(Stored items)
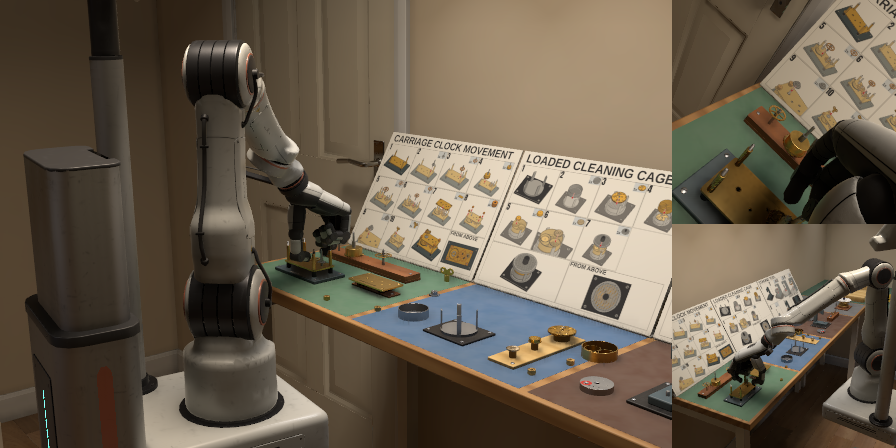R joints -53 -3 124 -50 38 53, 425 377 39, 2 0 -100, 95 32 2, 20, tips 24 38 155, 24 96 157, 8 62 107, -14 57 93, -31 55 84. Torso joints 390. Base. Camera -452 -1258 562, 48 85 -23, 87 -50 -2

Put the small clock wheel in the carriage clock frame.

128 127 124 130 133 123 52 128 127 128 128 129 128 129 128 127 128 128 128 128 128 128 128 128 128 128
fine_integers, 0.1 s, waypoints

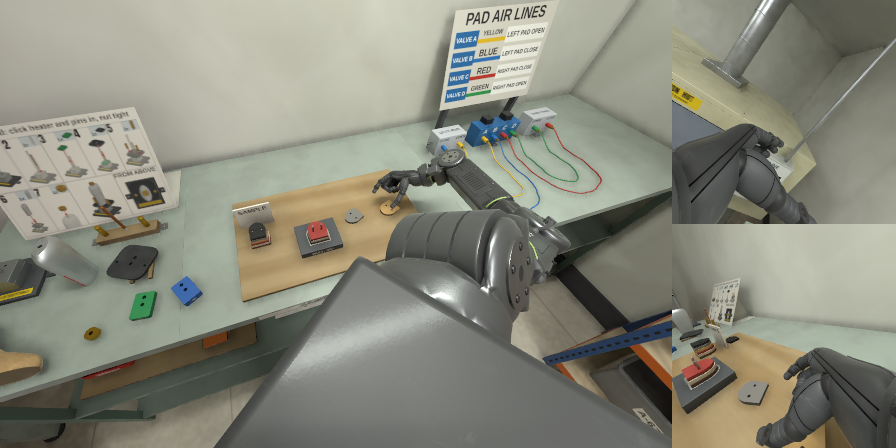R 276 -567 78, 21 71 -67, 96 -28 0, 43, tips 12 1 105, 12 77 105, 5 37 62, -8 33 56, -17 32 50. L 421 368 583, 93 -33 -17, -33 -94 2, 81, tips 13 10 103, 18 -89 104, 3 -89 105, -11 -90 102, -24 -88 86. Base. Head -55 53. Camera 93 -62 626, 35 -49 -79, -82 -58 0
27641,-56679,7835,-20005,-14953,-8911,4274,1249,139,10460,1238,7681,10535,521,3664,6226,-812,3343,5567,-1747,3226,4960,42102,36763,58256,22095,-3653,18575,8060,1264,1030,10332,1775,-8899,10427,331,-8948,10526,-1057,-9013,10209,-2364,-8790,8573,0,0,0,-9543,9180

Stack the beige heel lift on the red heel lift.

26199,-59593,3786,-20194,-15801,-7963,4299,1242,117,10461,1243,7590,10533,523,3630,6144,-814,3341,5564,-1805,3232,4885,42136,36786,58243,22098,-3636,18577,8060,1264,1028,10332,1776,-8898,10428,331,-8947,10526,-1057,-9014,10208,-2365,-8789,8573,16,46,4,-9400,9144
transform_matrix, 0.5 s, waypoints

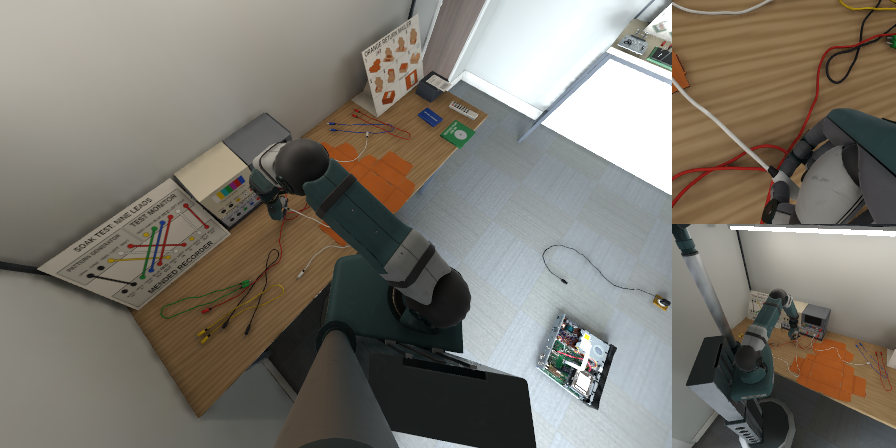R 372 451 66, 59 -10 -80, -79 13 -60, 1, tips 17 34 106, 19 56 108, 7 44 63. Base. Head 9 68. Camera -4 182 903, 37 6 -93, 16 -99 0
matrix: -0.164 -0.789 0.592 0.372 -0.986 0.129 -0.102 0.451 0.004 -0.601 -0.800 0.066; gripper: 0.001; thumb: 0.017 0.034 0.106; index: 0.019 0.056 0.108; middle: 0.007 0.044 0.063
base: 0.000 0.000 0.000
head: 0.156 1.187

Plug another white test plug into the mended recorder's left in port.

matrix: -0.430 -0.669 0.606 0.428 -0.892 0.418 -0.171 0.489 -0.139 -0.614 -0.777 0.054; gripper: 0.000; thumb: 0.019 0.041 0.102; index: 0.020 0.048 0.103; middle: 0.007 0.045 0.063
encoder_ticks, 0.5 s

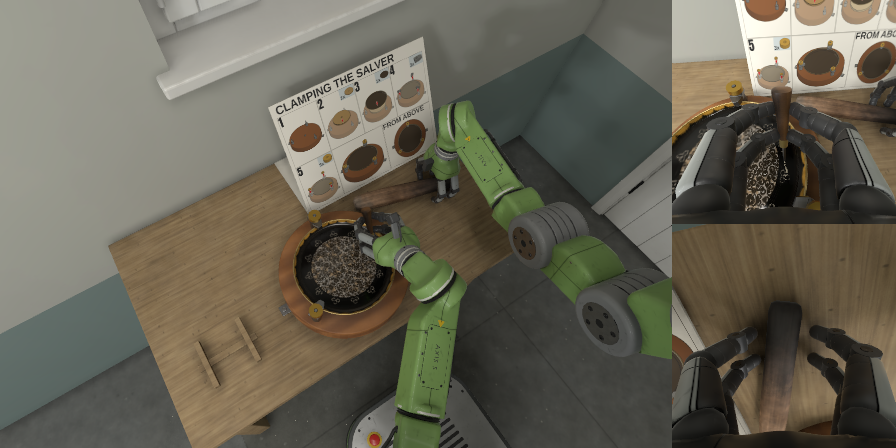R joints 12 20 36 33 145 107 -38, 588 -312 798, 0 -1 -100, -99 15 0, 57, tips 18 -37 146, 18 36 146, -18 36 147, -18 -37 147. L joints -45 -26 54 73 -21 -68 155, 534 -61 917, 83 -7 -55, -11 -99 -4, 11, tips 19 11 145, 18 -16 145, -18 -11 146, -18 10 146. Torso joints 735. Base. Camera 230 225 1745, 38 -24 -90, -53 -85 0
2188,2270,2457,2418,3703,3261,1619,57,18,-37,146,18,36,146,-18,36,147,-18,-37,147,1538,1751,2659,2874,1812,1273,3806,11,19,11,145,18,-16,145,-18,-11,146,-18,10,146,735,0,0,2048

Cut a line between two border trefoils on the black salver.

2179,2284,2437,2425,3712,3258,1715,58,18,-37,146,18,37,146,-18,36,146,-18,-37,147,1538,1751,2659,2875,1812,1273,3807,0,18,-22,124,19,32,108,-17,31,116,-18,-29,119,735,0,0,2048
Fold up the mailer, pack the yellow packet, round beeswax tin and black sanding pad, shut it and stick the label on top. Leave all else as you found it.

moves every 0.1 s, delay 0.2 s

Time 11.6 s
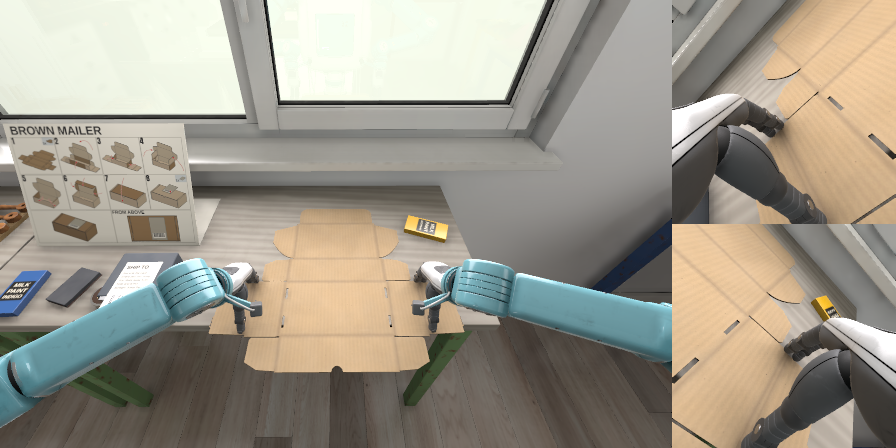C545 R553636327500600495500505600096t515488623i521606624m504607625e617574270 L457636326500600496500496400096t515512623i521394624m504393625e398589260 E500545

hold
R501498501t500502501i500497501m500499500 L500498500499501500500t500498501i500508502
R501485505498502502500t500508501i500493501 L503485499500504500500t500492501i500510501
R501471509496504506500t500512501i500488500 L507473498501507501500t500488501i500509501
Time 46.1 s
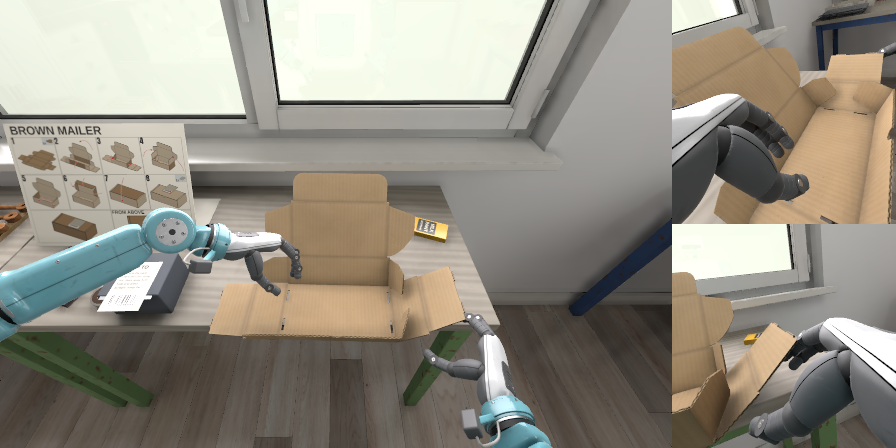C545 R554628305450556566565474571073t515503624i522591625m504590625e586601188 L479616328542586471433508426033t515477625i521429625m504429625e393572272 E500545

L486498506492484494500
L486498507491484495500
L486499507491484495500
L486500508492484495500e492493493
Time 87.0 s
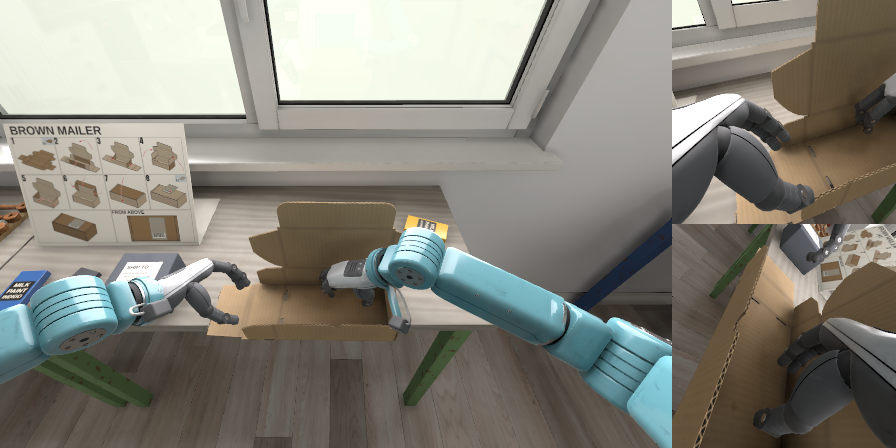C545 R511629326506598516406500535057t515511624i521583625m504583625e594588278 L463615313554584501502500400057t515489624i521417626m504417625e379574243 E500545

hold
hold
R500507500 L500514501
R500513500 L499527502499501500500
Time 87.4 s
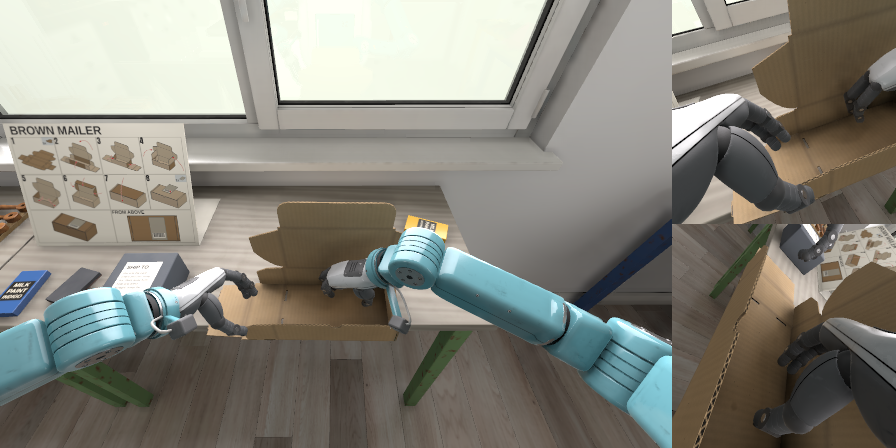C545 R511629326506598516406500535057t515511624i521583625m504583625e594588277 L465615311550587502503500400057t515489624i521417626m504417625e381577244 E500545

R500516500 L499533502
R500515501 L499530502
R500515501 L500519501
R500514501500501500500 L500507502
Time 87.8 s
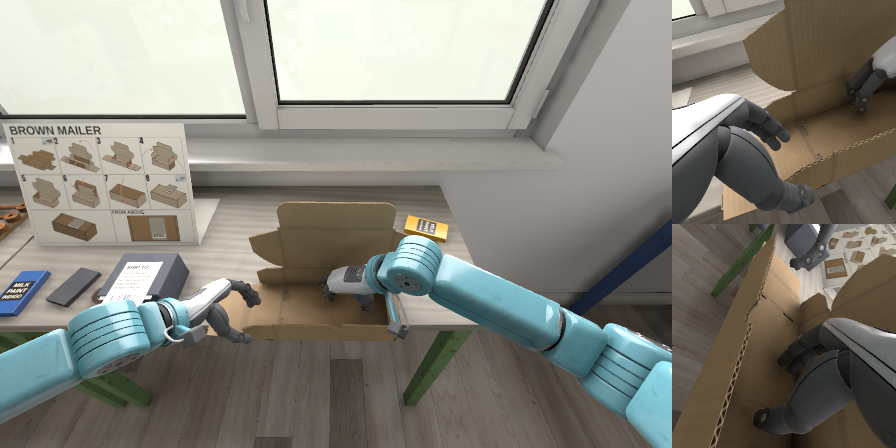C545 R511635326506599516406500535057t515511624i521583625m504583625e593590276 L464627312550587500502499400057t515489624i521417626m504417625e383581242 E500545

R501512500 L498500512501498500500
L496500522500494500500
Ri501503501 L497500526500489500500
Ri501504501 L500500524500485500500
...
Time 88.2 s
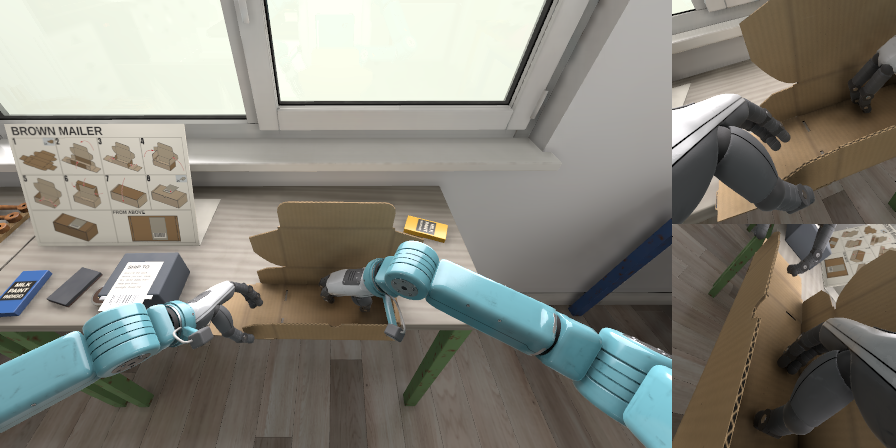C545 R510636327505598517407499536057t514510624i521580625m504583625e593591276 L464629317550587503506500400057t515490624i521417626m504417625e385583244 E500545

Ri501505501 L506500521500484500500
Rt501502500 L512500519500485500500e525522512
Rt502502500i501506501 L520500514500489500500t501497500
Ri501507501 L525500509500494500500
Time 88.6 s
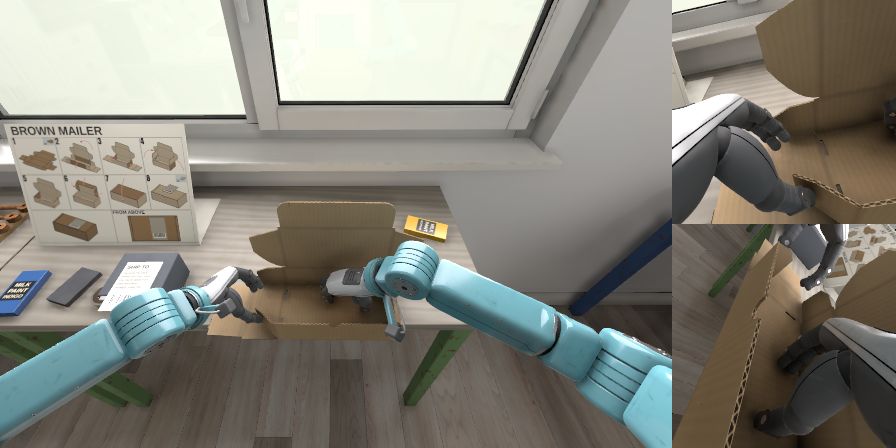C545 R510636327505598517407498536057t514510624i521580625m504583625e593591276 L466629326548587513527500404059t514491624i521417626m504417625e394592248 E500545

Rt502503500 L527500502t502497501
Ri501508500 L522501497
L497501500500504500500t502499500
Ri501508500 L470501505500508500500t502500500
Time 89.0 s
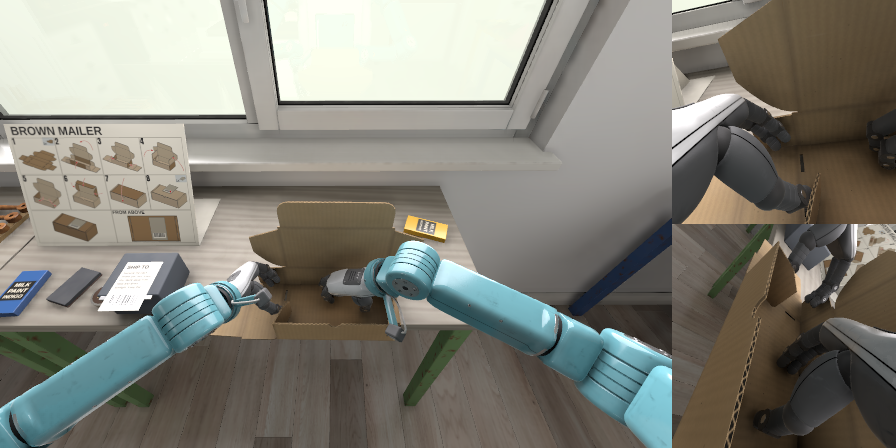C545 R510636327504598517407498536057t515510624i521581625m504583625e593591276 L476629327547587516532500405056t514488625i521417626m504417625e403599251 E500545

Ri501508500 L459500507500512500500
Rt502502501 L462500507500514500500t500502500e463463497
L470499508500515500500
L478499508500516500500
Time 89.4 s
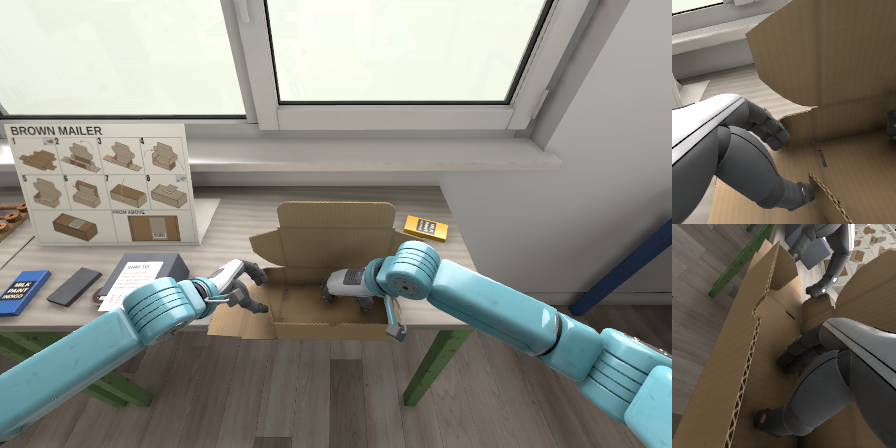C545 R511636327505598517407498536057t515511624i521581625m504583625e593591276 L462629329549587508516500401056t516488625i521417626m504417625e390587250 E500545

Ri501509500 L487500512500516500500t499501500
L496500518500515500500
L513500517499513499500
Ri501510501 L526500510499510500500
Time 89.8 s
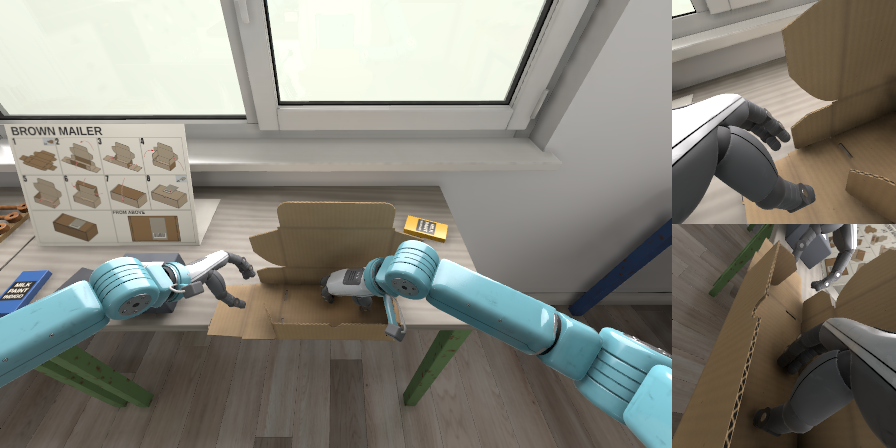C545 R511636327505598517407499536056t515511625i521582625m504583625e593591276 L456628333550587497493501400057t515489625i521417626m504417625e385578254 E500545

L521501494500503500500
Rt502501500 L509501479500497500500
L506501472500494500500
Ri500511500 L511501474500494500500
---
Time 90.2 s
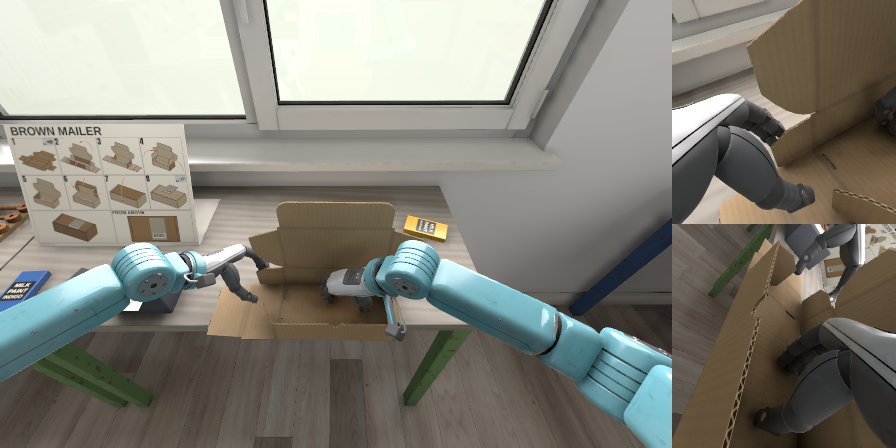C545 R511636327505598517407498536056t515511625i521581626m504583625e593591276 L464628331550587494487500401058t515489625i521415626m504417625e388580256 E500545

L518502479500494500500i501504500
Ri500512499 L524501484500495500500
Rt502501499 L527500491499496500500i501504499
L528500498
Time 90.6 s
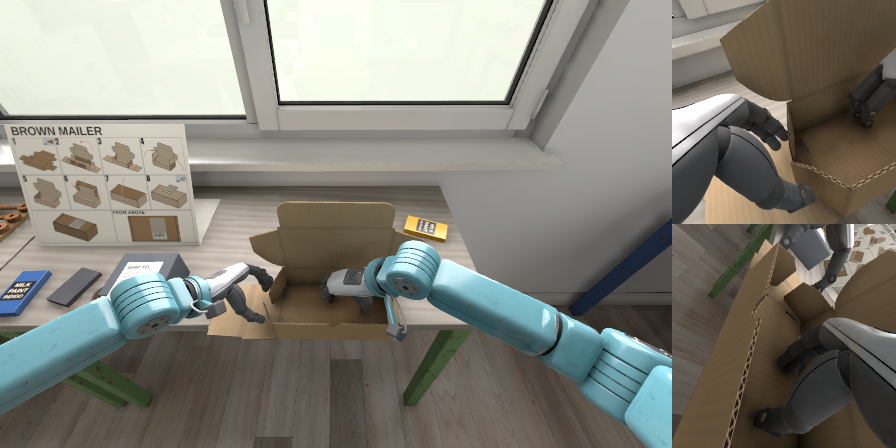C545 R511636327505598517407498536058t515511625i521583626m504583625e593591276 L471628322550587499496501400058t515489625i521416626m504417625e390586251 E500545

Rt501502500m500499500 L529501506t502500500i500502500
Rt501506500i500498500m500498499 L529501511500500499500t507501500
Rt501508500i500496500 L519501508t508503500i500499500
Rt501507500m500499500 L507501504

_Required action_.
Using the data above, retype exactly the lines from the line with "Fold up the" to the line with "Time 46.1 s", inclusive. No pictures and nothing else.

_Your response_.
Fold up the mailer, pack the yellow packet, round beeswax tin and black sanding pad, shut it and stick the label on top. Leave all else as you found it.

moves every 0.1 s, delay 0.2 s

Time 11.6 s
C545 R553636327500600495500505600096t515488623i521606624m504607625e617574270 L457636326500600496500496400096t515512623i521394624m504393625e398589260 E500545

hold
R501498501t500502501i500497501m500499500 L500498500499501500500t500498501i500508502
R501485505498502502500t500508501i500493501 L503485499500504500500t500492501i500510501
R501471509496504506500t500512501i500488500 L507473498501507501500t500488501i500509501
Time 46.1 s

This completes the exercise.